Proposal of labour colonies by Mansion House: Since 1887 several colonies had been started: Hadleigh, Shenstone, and Osea Island; they are utilised in the winter 1903-1904. The condition was that heads of families should be employed in the country without returning home for a fortnight, and that while they were away relief should be given to their families.
1904Distress:
"The Relief of Distress due to want of Employment" issued by a Special Committee of the Society: proposed the formation of joint committees, which refer better class men to a central body undertaking to provide employment relief, and lower class men should be referred to the Guardians. "...there should be an official enquiry into the growth of pauperism...". This reccomendation "had been given effect to by the appointment of the Royal Commission".
Special Committee: "to inquire and report whether by modification of existing methods of engagemnent, contract, and remuneration, especially in the case of unskilled labour, industry may not be organised on some more stable and beneficial conditions than now prevail". On its recommendations, see [SW 367].

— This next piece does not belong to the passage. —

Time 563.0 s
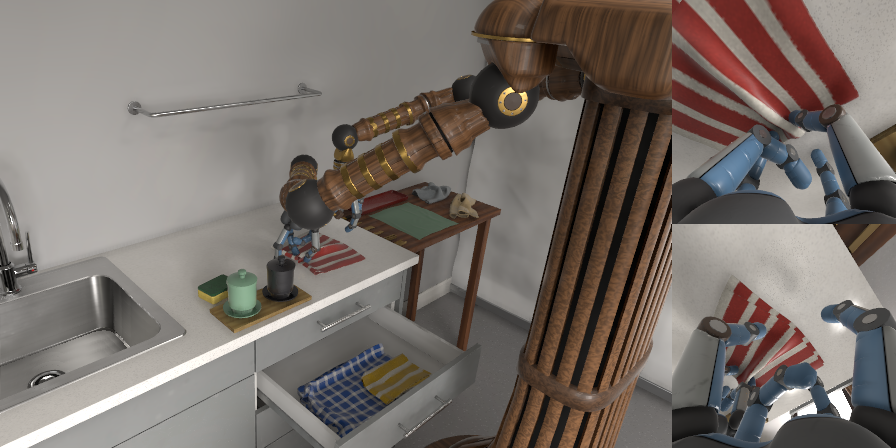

Change in Poor Law: "The Poor Law is converted practically into an enormously rich rate-endowed public charity onpen to all-commers. ... as the theory gains ground that want of work must be met through public authorities by the direct provision of employment, the Borough Council takes the place of the Poor Law as the centre for organising employment-relief'[M 156-157].
1905Revival:
The Unemployd Workmen Act: nine Distress Committees and a Central Body established: the Dostress Committees were to take application, make enquiries, and find work if they could; but the provision of work was to be by the Central Body. "the Act was an attempt to bring order into chaos". See [Note (Japanese)].